Memory-map vectors on demand — vectors.f32 is mmapped rather than read eagerly, so opening a large archive and reading metadata stays cheap; vectors are touched only when a search needs them.

Versioning

.indx archives are versioned through two fields, and only one of them gates compatibility.

indx_version follows semantic versioning and controls whether an archive can be loaded:

Situation	Loader behavior
Same major version	Accepted.
Newer minor (same major)	Accepted — forward-tolerant; unknown keys are ignored.
Major mismatch	Fatal load error with a clear message.

tool_version records the producing build (e.g. indx 0.4.2) purely for diagnostics and auditing. It never affects whether an archive loads.

This mirrors indx’s broader compatibility promise: within a major version, fields are only added, never removed or retyped, and consumers must ignore unknown values rather than fail. For an end-to-end view of what makes a rebuild byte-identical, see reproducibility.

The expanded on-disk layout (unsealed)

Running a build writes the expanded layout alongside the sealed archive, so downstream tools can read either the portable container or the loose files directly — whichever is more convenient.

indx ./docs --out ./ai-ready

ai-ready/
├── handbook.indx        # the portable archive (sealed)
├── index.json           # the knowledge graph
├── chunks/              # agent-readable chunks + per-chunk context
└── embeddings/          # vectors + manifest

The loose index.json, chunks/, and embeddings/ mirror the members inside handbook.indx. The .indx file is what you ship or version-control as a single unit; the expanded form is handy for grepping, diffing, or wiring into a tool that wants plain files.

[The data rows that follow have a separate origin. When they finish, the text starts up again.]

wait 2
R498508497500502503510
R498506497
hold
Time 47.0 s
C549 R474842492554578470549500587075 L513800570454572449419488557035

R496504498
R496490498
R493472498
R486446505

Why ZIP (and not tar.gz or SQLite)

The container choice is deliberate and serves indx’s “open, no-lock-in artifact” goal:

Random access to individual members. ZIP lets a consumer read just manifest.json, or just one chunk, without decompressing the whole file — something a streamed tar.gz cannot do.
Stdlib and cross-platform. ZIP is handled by Python’s stdlib zipfile, so reading and writing archives adds no dependency to the light core.
Inspectable with ubiquitous tooling. Anyone can unzip handbook.indx and read the JSON by hand — important for an artifact meant to be a public contract.

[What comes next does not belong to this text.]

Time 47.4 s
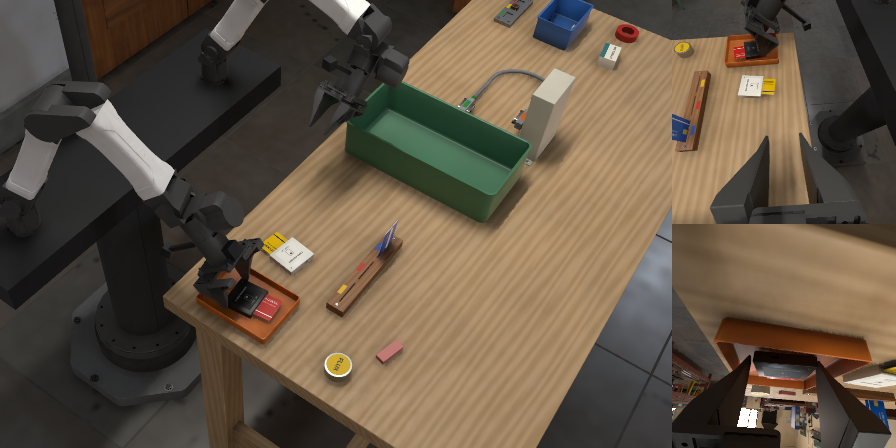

SQLite was considered (single-file and queryable) but is opaque to non-SQLite tooling and would couple the artifact to a query engine, so SQLite remains a store option rather than the archive format. The trade-off accepted for ZIP is slightly less compression efficiency for many tiny files than a solid tar.gz stream — a fair price for random access and tooling ubiquity.